Patients with nerve damage due to spinal stenosis were previously examined and were recorded as being unable to walk without losing balance and required the use of a cane. Patients received weekly infusions of EPO with pre and post administration of Lipostabil phoshaptidylcholine. After 3 weeks patients no longer required a cane for stability. After 5 infusions patients were able to walk 1-1.5 mile daily. After 7 infusions walking was increased to 2 miles daily. After 9 infusions patients were able to walk for more than 2 miles daily. After 9 weeks of the combination therapy most patients demonstrated an improvement in hearing, memory, cognition, productivity and energy as well gait and balance.
a) Administration of Sodium Phenylbutyrate (PB)
A butterfly catheter with a 23-gauge needle was inserted into a vein of the antecubital region of one of the subjects' arms. A syringe containing a Sodium Phenylbutyrate composition of 1 to 2 grams of phenylbutyrate diluted in 50 to 55 ml of D5W (5% dextrose in water) was connected to the catheter by a flexible tube. The PB composition was then infused (or “pushed”) into the subject's vein over a period of 15 to 20 minutes. Alternatively, 5 to 10 grams of sodium phenylbutyrate may be slowly dripped intravenously by dilution in 250 ml of D5W over 1 to 2 hours.
b) Administration of PC Composition (first)
A syringe containing the PC (phosphatidylcholine) composition of about 30 cc volume diluted with 30 cc D5W (5% dextrose in water) was connected to the catheter by a flexible tube. The PC composition was then infused (or “pushed”) into the subject over a period of ten minutes.

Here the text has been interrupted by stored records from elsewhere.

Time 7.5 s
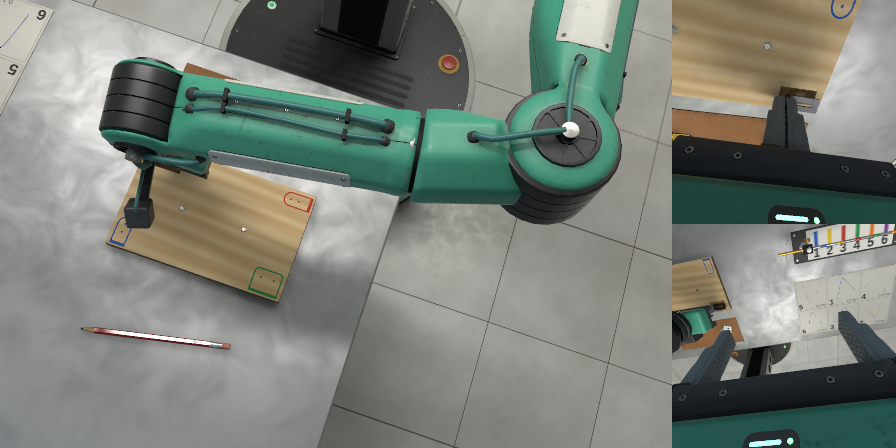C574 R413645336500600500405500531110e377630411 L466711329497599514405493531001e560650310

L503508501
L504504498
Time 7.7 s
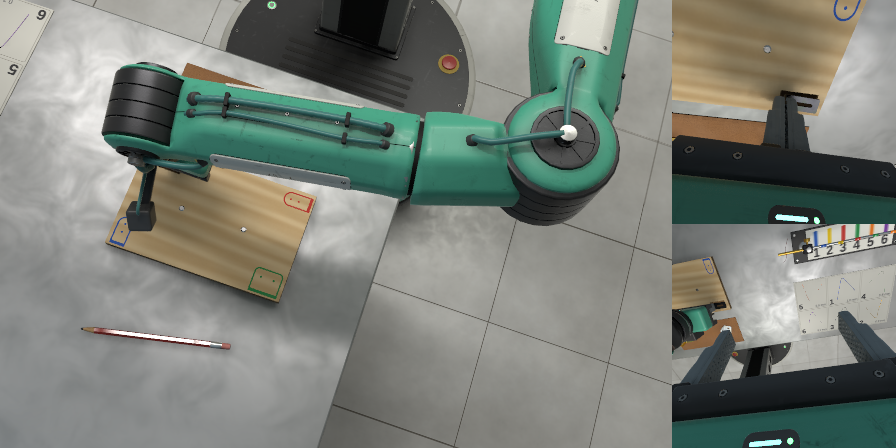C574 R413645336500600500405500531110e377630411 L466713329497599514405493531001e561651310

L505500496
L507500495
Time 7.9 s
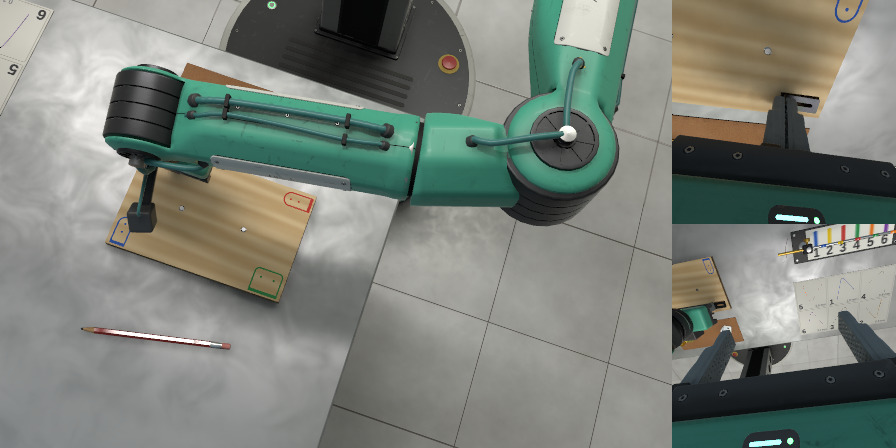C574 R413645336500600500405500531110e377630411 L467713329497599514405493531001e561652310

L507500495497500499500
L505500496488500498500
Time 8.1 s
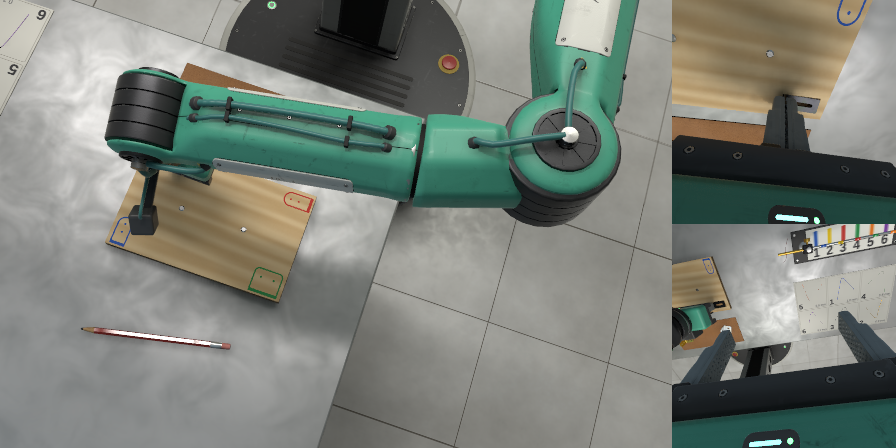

c) Infusion is continued with the administration of EPO 10,000 Units mixed with 250 mg of PC
d) Administration of PC Composition (second) in the next step of intravenous administration another 30 cc volume diluted with 30 cc D5W (5% dextrose in water) was connected to the catheter by a flexible tube. The PC composition was then infused (or “pushed”) into the subject's vein over a period of ten minutes.
e) Another step in the infusion continues the process with the B vitamin, Leucovorin (Folinic Acid) in a pre-prepared syringe containing about 2 mg (0.2 cc) to about 10 mg (1 cc) of Leucovorin over the period of 2-3 minutes.
f) Intravenous Administration of Reduced Glutathione
The PB, PC (1st), EPO, PC (2nd) and Leucovorin compositions were infused first followed by a pre-prepared syringe containing about 1.5 to 20 cc (300 to 4000 mg) of glutathione generally pre-mixed with an equal portion of sterile water (not saline).
This procedure avoids numerously piercing of the patient by infusing first the PB, then the first PC, then the EPO, then the second PC, the Leucovorin and then the glutathione using the same butterfly catheter with a flexible tube infused (or “pushed”) into the subject over a period of 45 minutes to one hour.
All references discussed herein are incorporated by reference. One skilled in the art will readily appreciate that the present invention is well adapted to carry out the objects and obtain the ends and advantages mentioned, as well as those inherent therein. The present invention may be embodied in other specific forms without departing from the spirit or essential attributes thereof and, accordingly, reference should be made to the appended claims, rather than to the foregoing specification, as indicating the scope of the invention.